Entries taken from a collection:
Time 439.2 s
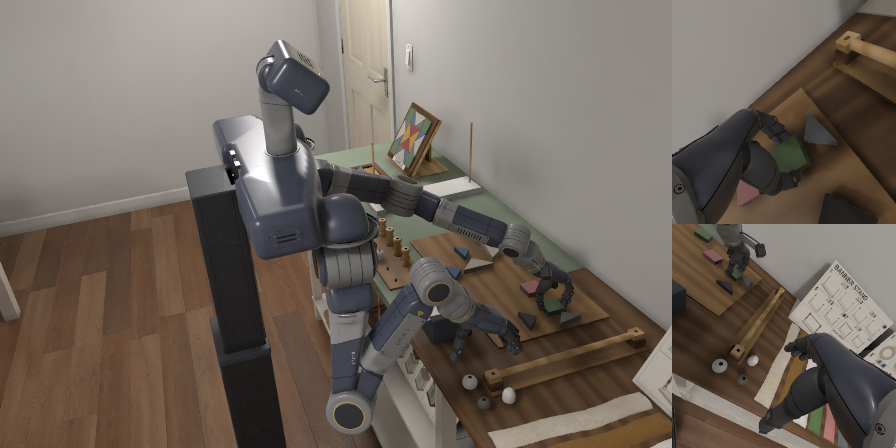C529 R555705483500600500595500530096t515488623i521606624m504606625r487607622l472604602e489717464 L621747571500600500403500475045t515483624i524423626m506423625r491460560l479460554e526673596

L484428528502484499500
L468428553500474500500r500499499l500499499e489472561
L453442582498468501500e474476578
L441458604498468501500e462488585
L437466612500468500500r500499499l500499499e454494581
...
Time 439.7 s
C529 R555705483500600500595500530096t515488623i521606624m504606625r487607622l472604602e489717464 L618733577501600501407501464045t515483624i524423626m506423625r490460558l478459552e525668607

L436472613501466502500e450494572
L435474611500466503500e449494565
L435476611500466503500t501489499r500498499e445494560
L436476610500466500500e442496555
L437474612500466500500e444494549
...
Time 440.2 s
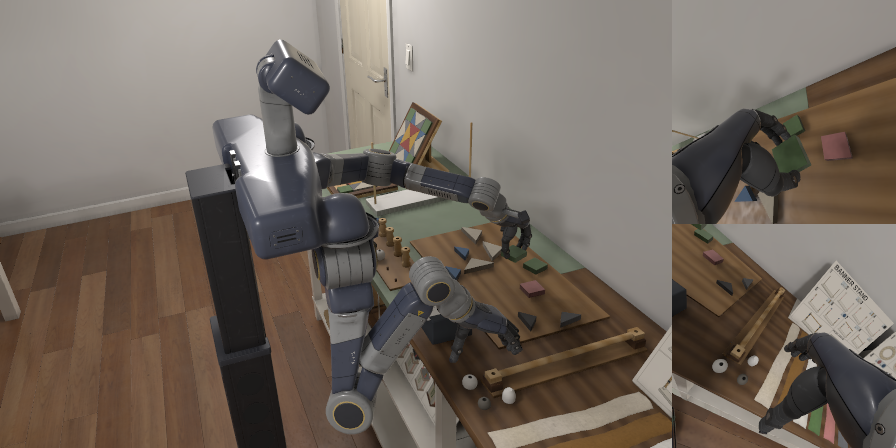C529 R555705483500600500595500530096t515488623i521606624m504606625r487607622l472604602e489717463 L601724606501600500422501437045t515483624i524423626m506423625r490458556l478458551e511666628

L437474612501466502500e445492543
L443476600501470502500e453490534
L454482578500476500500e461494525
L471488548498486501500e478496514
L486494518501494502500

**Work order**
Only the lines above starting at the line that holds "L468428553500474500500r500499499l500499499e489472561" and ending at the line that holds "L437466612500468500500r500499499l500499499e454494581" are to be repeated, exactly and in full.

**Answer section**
L468428553500474500500r500499499l500499499e489472561
L453442582498468501500e474476578
L441458604498468501500e462488585
L437466612500468500500r500499499l500499499e454494581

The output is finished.